Jack pushed some buttons and it was like my whole world changed.  One minute, I was in a laboratory; the next, I was on a farm.  The sun was shining brightly and we were in a field of tall green grass that swayed with a cool, gentle breeze.  I heard some cows moo and when I looked ahead, I saw a large red barn in the distance.  I thought I might have been hallucinating until Jack tapped me on the shoulder and pointed.  I looked and I saw someone leading one of the cows.

It was Suzette!

She turned to us and waved.  I was stunned.  I started to wave but then my vision blurred, I became nauseous and had to rip the glasses off.  When the world stopped turning, I opened my eyes and saw that I was in the basement again.

I noticed that Jack didn’t appear to be in any discomfort.  He had obviously been using this device for a while, enough to be trusted with it.  He’d walked right into the lab without Mr.
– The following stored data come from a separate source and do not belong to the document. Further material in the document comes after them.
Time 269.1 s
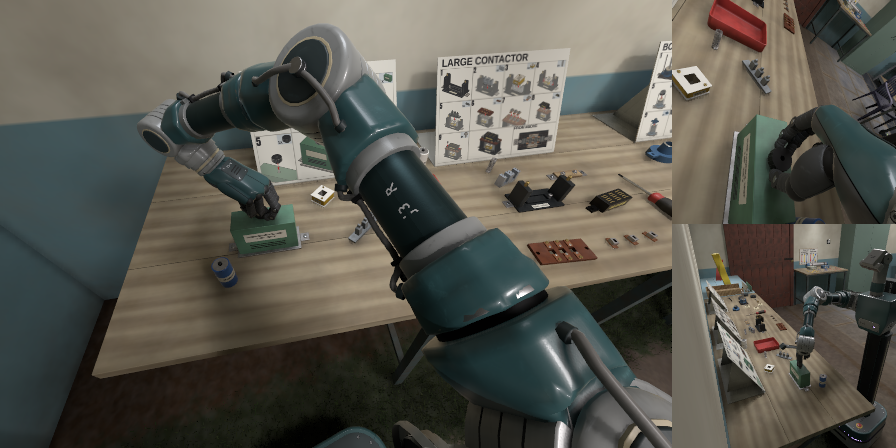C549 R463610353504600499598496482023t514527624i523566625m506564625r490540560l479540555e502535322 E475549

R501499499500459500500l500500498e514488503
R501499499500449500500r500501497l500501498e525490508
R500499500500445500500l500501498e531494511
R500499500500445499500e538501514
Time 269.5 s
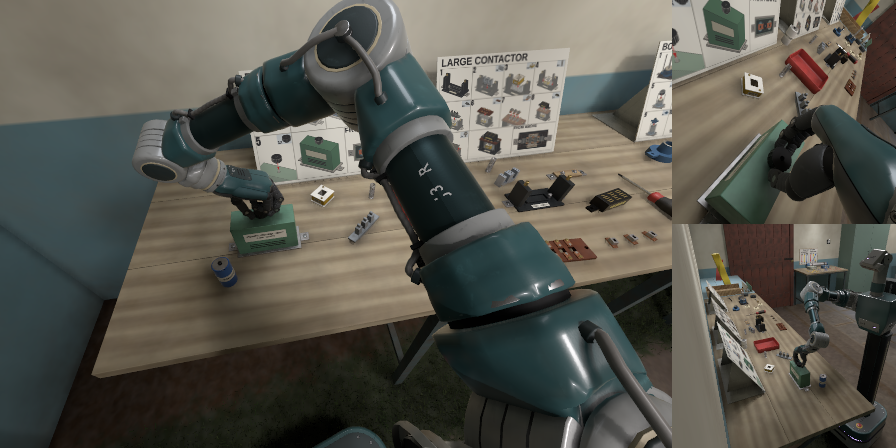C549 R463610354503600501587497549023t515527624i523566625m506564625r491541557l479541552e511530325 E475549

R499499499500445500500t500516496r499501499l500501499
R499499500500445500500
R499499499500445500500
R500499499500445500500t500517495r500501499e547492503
Lincoln being home and hadn’t set off any alarms.

“It was Suzette,” Jack said, his face giddy and flushed.  “You saw her yourself, so you can be a witness.  Mr. Lincoln hooked her up to this machine just before she died.  She’s in a better place.  She’s in Heaven.”

Maybe Jack had found God again.  If Suzette had imparted that to him, I was more than glad.  But, I was worried more about his mental condition.  Suzette was gone, yes, but he still had a full life ahead of him.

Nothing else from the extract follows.